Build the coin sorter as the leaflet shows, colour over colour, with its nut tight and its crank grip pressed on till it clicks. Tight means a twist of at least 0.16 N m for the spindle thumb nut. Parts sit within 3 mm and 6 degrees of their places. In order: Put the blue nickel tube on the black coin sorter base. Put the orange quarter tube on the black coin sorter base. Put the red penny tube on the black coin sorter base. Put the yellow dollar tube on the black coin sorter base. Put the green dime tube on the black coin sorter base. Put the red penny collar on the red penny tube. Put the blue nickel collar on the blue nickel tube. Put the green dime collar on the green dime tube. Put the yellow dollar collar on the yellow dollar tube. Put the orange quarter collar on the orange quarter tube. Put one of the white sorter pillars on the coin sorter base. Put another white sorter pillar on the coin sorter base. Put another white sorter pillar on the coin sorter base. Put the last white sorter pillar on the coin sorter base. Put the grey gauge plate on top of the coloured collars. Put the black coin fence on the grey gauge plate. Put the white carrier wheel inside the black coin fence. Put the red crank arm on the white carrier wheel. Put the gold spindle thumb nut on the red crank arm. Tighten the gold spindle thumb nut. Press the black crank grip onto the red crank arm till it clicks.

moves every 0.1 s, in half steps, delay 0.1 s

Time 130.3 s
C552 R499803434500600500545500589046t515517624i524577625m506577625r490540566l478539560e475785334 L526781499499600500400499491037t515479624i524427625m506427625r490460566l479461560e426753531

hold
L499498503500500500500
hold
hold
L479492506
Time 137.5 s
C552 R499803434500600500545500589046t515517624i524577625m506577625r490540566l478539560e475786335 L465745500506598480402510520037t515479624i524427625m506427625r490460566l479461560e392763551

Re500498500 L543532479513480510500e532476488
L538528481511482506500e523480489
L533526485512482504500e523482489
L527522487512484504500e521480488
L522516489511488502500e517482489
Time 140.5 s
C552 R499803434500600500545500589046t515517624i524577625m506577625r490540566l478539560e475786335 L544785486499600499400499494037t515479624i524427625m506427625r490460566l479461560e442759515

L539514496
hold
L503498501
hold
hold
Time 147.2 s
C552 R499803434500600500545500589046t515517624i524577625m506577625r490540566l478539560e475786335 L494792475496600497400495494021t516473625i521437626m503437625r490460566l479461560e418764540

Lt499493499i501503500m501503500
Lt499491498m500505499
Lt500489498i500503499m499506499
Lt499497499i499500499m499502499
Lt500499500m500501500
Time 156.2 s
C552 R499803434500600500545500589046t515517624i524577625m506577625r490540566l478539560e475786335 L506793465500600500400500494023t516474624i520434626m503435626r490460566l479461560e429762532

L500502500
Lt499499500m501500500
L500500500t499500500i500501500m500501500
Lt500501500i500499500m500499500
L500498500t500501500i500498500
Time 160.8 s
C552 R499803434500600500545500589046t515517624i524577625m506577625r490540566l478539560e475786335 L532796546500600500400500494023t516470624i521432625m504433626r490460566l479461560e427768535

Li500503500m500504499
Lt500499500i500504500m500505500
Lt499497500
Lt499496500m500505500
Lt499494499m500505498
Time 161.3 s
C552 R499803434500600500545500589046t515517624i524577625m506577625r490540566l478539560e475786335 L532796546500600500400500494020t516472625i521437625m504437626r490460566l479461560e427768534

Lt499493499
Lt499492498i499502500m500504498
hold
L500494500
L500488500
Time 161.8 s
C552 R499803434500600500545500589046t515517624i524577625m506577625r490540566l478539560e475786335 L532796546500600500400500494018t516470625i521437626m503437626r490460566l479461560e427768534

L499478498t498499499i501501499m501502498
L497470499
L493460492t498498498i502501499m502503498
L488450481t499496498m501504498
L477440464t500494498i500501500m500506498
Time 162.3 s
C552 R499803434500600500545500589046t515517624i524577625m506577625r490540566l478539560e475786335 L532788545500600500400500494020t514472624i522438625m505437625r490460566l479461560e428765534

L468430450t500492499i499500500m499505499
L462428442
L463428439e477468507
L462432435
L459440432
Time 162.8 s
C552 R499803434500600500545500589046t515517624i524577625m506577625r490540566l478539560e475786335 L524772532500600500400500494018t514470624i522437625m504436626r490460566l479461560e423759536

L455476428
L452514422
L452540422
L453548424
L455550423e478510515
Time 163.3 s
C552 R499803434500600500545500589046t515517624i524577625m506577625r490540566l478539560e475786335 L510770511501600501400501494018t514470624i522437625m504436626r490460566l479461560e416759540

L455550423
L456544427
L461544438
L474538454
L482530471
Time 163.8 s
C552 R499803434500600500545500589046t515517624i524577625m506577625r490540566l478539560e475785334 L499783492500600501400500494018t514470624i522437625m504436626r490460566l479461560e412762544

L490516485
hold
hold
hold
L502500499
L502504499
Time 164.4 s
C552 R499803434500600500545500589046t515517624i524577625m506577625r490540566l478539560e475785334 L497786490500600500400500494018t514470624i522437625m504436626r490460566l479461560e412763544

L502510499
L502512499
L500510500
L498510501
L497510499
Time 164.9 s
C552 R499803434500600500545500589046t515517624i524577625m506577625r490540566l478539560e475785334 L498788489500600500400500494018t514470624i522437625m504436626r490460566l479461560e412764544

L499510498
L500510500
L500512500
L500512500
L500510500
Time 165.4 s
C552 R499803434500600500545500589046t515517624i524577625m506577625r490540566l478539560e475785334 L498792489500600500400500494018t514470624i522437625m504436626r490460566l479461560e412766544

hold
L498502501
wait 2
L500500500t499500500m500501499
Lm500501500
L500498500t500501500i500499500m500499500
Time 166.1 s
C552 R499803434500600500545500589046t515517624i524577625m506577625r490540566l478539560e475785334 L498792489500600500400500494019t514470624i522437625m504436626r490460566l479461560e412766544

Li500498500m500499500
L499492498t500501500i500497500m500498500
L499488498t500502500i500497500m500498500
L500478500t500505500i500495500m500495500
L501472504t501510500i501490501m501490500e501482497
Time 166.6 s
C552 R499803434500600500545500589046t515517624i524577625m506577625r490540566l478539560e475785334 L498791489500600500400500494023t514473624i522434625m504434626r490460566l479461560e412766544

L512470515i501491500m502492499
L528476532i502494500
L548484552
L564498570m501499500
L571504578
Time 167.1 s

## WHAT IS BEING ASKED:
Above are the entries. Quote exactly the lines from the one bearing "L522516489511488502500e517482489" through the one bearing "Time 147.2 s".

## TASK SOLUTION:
L522516489511488502500e517482489
Time 140.5 s
C552 R499803434500600500545500589046t515517624i524577625m506577625r490540566l478539560e475786335 L544785486499600499400499494037t515479624i524427625m506427625r490460566l479461560e442759515

L539514496
hold
L503498501
hold
hold
Time 147.2 s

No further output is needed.